人気沸騰中の老後資金対策「iDeCo」、意外なデメリット…不意の生活費不足に陥る危険
iDeCo(個人型確定拠出年金)がこのところ、大きな注目を浴びている。制度自体は2001年からあるが、2017年から加入対象が拡大され、現役世代は制度上誰でも加入できるようになったことが大きな要因だ。さまざまな雑誌でiDeCoの特集が掲載され、書籍の出版も相次いでいる。
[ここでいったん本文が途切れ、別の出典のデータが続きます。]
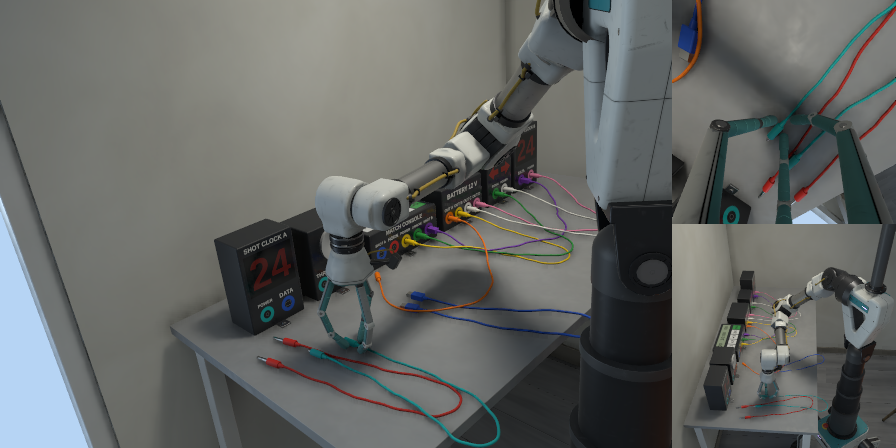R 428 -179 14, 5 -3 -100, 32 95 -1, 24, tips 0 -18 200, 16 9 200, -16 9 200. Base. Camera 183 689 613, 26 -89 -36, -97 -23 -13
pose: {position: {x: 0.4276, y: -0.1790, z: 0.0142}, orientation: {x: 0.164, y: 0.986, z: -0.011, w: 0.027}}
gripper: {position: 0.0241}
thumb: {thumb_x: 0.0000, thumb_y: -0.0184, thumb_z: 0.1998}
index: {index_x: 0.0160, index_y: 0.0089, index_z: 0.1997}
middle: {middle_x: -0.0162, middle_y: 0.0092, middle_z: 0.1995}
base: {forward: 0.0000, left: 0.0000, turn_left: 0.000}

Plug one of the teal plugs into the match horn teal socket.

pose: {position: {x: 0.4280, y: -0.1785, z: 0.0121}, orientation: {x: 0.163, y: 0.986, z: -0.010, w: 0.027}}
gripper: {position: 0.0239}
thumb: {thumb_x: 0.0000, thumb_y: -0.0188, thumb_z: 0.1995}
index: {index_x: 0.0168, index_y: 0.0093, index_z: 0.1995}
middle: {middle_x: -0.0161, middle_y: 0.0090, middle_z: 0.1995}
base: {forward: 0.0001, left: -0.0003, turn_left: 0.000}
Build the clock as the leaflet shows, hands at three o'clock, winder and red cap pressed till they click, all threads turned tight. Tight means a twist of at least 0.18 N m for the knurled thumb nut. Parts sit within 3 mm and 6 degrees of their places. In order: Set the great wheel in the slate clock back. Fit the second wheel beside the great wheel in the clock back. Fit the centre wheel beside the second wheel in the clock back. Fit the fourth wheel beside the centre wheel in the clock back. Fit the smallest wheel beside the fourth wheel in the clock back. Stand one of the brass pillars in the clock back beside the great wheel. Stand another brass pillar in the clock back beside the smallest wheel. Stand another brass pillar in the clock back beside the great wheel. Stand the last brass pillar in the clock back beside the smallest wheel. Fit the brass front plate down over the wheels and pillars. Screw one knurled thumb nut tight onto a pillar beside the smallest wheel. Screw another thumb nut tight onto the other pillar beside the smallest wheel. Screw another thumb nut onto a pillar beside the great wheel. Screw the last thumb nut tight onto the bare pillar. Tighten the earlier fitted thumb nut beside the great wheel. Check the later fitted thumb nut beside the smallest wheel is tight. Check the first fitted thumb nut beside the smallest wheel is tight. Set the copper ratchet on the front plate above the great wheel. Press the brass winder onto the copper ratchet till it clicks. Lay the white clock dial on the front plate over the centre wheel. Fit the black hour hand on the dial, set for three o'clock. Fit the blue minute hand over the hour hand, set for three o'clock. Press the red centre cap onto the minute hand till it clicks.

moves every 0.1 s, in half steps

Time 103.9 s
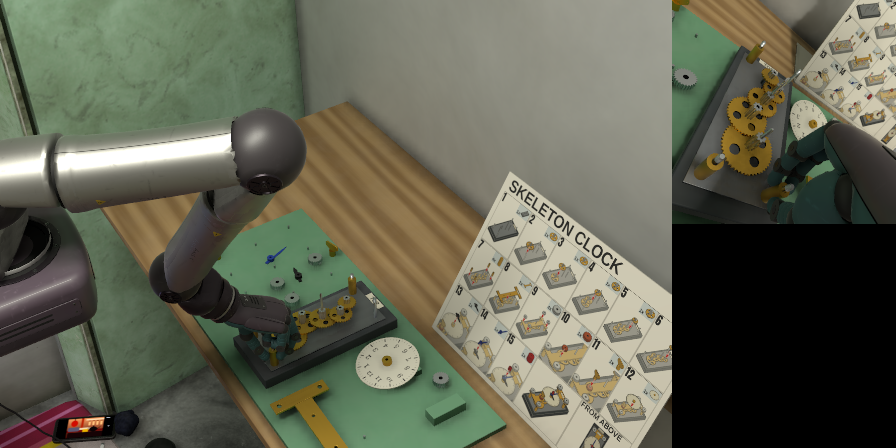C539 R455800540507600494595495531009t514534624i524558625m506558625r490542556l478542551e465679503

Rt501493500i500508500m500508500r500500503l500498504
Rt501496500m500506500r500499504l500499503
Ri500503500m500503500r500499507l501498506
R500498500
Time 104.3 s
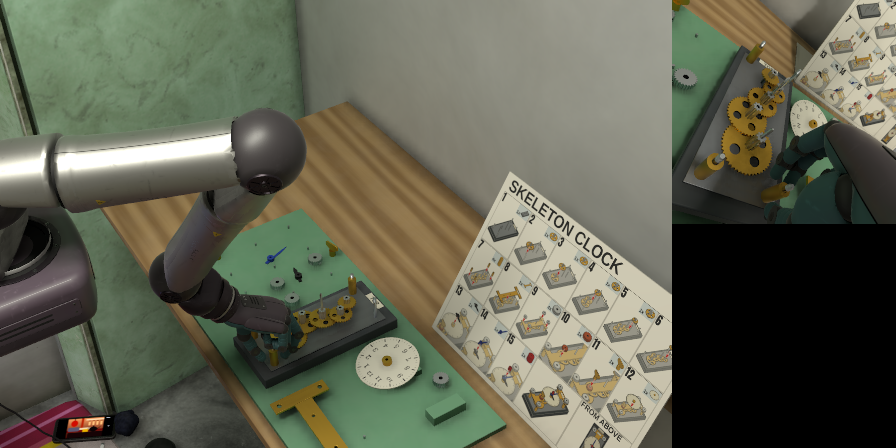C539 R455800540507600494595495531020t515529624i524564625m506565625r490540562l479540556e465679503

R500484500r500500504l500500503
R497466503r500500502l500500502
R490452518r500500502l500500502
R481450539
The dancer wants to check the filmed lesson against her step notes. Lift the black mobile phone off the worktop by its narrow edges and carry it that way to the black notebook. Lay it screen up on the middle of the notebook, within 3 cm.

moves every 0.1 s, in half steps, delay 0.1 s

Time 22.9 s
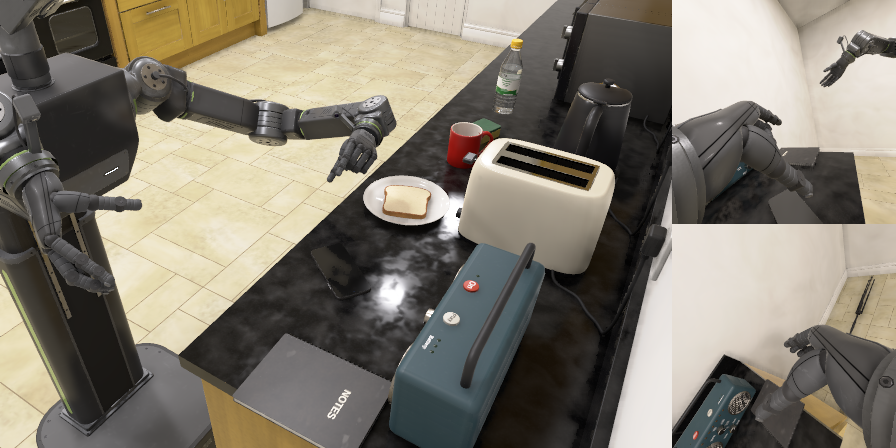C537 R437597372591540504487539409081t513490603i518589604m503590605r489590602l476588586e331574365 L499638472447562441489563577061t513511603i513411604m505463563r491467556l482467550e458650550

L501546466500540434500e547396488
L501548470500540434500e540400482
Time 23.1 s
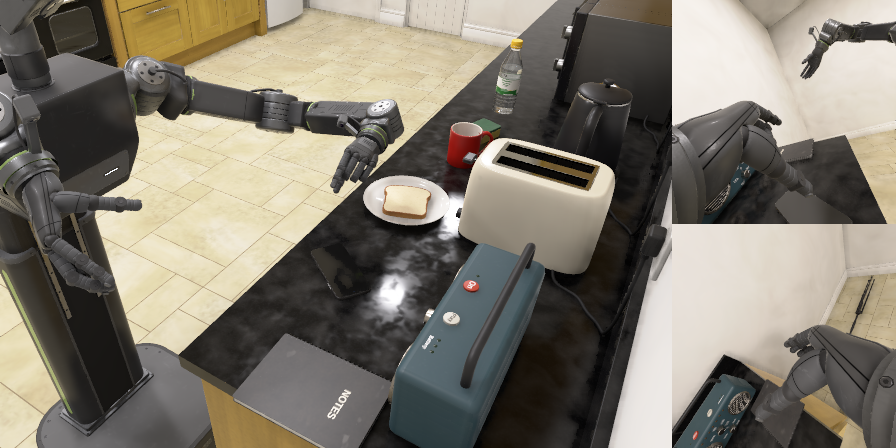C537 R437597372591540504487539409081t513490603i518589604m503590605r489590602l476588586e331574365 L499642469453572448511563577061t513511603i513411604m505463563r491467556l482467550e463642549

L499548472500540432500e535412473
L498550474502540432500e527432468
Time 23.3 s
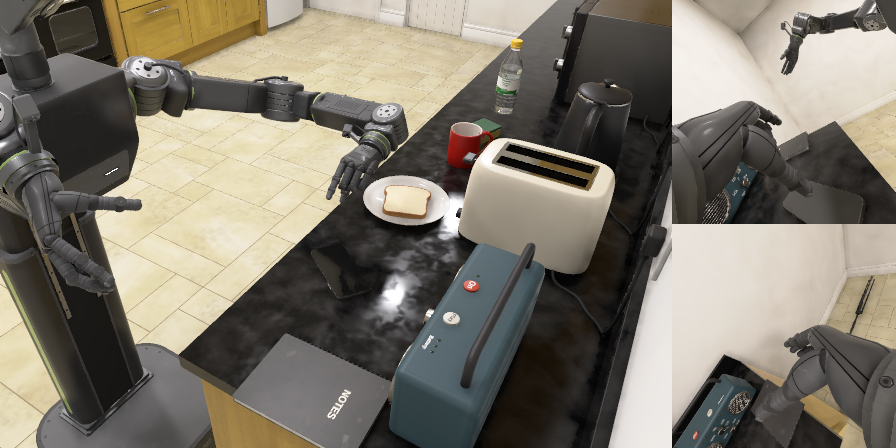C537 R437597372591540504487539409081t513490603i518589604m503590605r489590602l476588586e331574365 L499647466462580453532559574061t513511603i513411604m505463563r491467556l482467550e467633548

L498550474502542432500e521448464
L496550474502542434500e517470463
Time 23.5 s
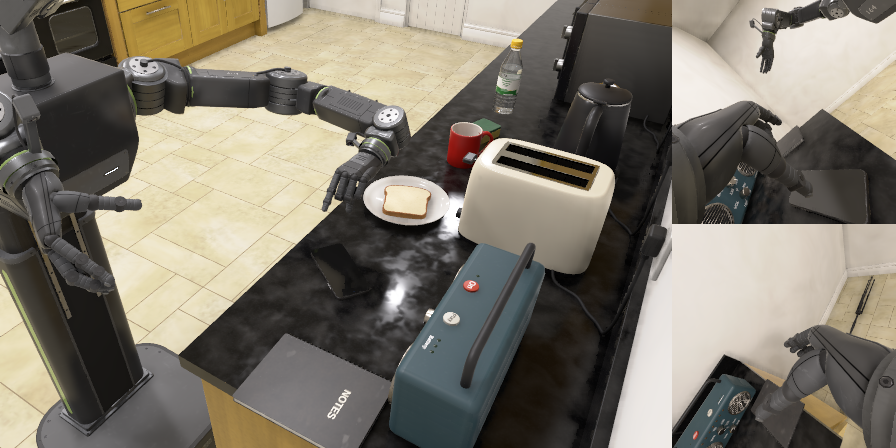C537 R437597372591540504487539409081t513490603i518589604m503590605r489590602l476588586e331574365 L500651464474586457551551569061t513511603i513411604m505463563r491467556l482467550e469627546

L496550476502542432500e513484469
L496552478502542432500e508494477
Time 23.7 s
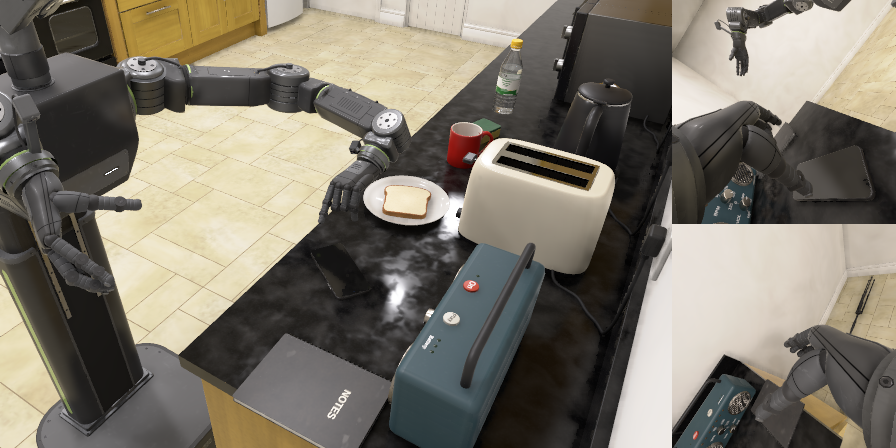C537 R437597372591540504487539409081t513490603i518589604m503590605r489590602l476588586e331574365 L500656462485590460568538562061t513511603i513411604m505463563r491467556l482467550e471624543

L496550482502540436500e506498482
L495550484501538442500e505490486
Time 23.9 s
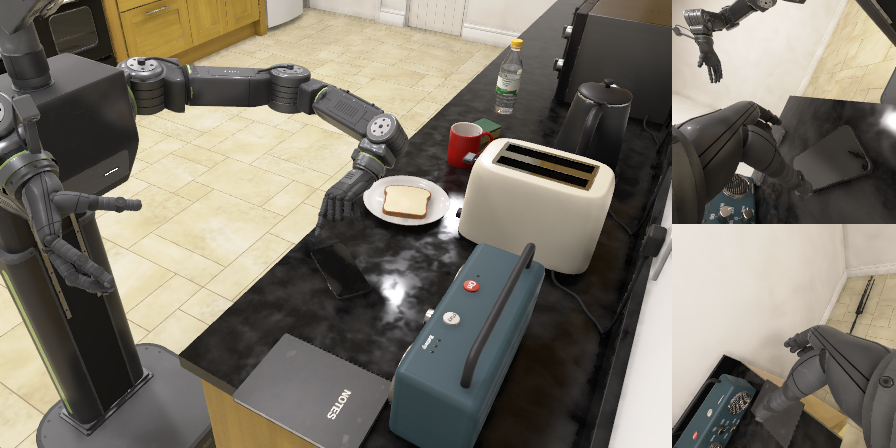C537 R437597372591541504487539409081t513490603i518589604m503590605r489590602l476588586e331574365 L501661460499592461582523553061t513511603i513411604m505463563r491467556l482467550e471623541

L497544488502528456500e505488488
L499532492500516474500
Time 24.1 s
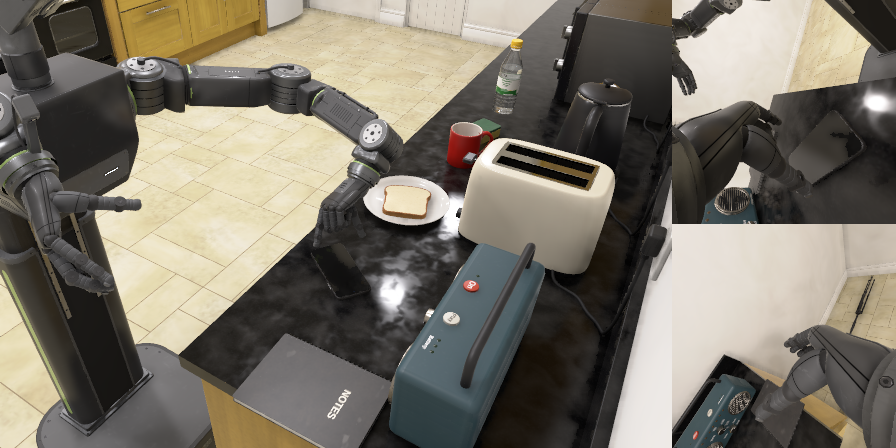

私自身も以前からライフプランや保険を相談する人にiDeCoの利用を勧めていたが、昨年末からはiDeCoについて相談したいという顧客側からの依頼が爆発的に増えている。
iDeCoの最大のメリットは税金の軽減効果
iDeCoは毎月の掛金の額、運用する金融商品、受け取り方を自分自身で決めることができる公的年金の補完制度である。毎月の掛金を運用しながら積み立て、原則60歳以降に、掛金とその運用収益の合計額をもとに年金または一時金として受け取ることができるのだが、最大のメリットは税制上の優遇である。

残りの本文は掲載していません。